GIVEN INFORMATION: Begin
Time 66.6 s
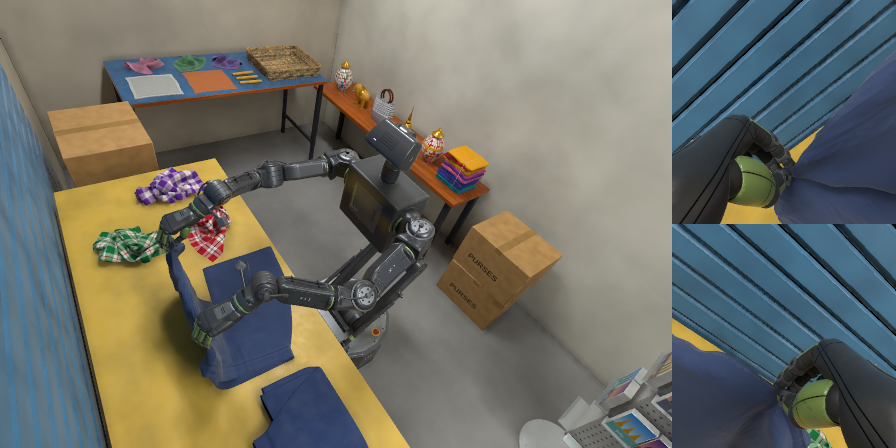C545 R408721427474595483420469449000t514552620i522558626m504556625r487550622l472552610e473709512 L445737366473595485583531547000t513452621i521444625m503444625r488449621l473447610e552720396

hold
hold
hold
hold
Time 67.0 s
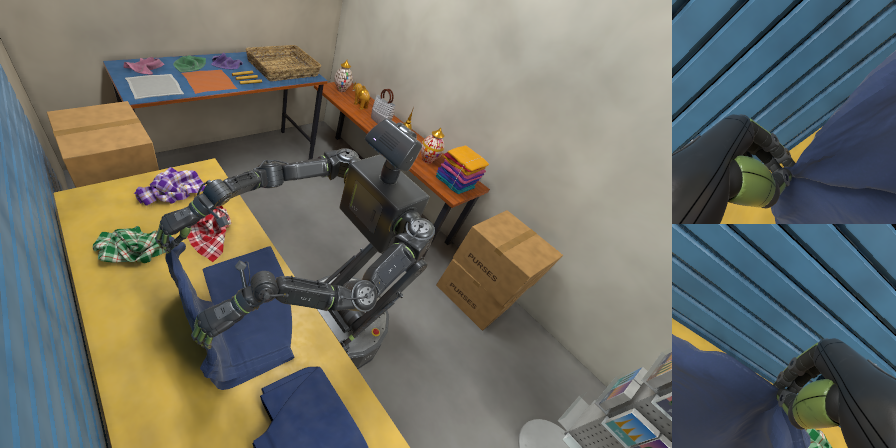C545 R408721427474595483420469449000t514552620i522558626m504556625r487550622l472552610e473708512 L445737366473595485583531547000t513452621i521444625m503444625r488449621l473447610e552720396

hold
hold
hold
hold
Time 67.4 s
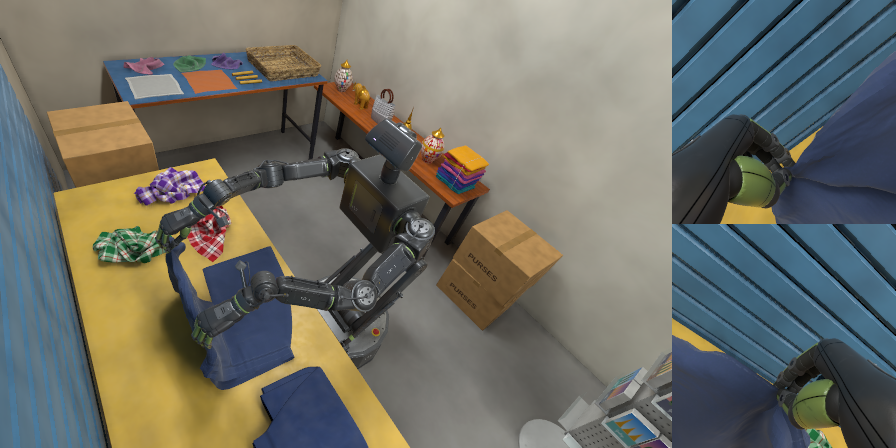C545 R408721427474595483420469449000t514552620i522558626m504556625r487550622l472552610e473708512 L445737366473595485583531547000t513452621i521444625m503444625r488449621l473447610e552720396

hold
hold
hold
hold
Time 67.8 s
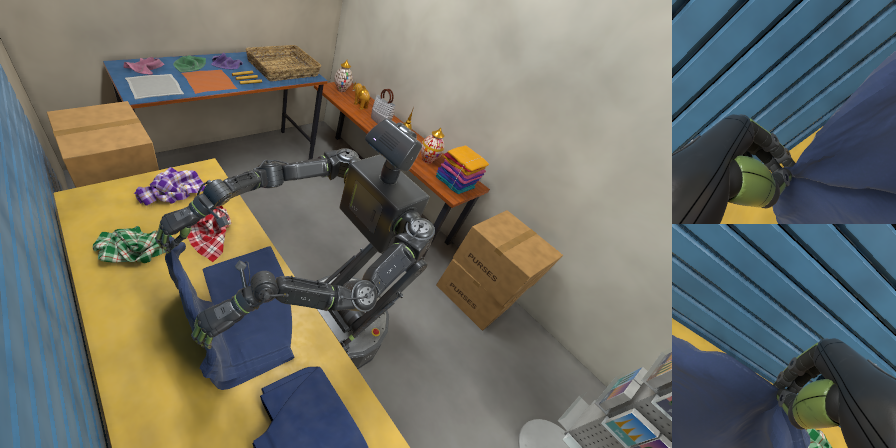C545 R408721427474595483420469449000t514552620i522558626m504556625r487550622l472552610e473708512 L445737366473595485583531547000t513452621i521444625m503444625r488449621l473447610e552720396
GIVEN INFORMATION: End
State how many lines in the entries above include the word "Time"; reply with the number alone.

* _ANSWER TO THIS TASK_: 4